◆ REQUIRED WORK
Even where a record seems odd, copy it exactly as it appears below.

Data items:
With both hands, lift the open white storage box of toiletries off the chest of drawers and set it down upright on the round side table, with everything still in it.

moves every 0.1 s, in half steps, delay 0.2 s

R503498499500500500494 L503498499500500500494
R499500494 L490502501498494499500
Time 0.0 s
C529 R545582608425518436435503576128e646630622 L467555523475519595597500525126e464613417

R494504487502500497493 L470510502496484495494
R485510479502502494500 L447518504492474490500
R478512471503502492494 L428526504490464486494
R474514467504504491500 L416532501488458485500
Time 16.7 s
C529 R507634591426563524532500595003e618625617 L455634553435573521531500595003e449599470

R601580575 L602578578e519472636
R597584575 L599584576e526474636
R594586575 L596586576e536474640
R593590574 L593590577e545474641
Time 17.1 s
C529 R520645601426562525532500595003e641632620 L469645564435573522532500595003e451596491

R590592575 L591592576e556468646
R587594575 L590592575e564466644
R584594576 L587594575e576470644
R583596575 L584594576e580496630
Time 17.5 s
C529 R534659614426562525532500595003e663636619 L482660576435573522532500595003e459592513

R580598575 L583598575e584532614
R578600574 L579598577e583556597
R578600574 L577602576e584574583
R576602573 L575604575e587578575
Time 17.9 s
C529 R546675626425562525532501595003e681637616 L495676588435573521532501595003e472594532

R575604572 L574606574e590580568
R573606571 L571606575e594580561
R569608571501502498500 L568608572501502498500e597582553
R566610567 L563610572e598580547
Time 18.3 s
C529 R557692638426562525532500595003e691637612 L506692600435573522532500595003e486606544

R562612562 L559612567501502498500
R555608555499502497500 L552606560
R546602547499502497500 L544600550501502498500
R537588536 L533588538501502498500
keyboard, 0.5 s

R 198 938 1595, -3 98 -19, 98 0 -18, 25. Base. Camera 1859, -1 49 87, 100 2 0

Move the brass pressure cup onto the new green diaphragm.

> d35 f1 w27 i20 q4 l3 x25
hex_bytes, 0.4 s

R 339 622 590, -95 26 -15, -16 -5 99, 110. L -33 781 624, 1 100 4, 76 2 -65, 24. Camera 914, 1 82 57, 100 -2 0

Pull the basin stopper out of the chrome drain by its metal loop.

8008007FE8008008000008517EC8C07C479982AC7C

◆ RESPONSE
With both hands, lift the open white storage box of toiletries off the chest of drawers and set it down upright on the round side table, with everything still in it.

moves every 0.1 s, in half steps, delay 0.2 s

R503498499500500500494 L503498499500500500494
R499500494 L490502501498494499500
Time 0.0 s
C529 R545582608425518436435503576128e646630622 L467555523475519595597500525126e464613417

R494504487502500497493 L470510502496484495494
R485510479502502494500 L447518504492474490500
R478512471503502492494 L428526504490464486494
R474514467504504491500 L416532501488458485500
Time 16.7 s
C529 R507634591426563524532500595003e618625617 L455634553435573521531500595003e449599470

R601580575 L602578578e519472636
R597584575 L599584576e526474636
R594586575 L596586576e536474640
R593590574 L593590577e545474641
Time 17.1 s
C529 R520645601426562525532500595003e641632620 L469645564435573522532500595003e451596491

R590592575 L591592576e556468646
R587594575 L590592575e564466644
R584594576 L587594575e576470644
R583596575 L584594576e580496630
Time 17.5 s
C529 R534659614426562525532500595003e663636619 L482660576435573522532500595003e459592513

R580598575 L583598575e584532614
R578600574 L579598577e583556597
R578600574 L577602576e584574583
R576602573 L575604575e587578575
Time 17.9 s
C529 R546675626425562525532501595003e681637616 L495676588435573521532501595003e472594532

R575604572 L574606574e590580568
R573606571 L571606575e594580561
R569608571501502498500 L568608572501502498500e597582553
R566610567 L563610572e598580547
Time 18.3 s
C529 R557692638426562525532500595003e691637612 L506692600435573522532500595003e486606544

R562612562 L559612567501502498500
R555608555499502497500 L552606560
R546602547499502497500 L544600550501502498500
R537588536 L533588538501502498500
keyboard, 0.5 s

R 198 938 1595, -3 98 -19, 98 0 -18, 25. Base. Camera 1859, -1 49 87, 100 2 0

Move the brass pressure cup onto the new green diaphragm.

> d35 f1 w27 i20 q4 l3 x25
hex_bytes, 0.4 s

R 339 622 590, -95 26 -15, -16 -5 99, 110. L -33 781 624, 1 100 4, 76 2 -65, 24. Camera 914, 1 82 57, 100 -2 0

Pull the basin stopper out of the chrome drain by its metal loop.

8008007FE8008008000008517EC8C07C479982AC7C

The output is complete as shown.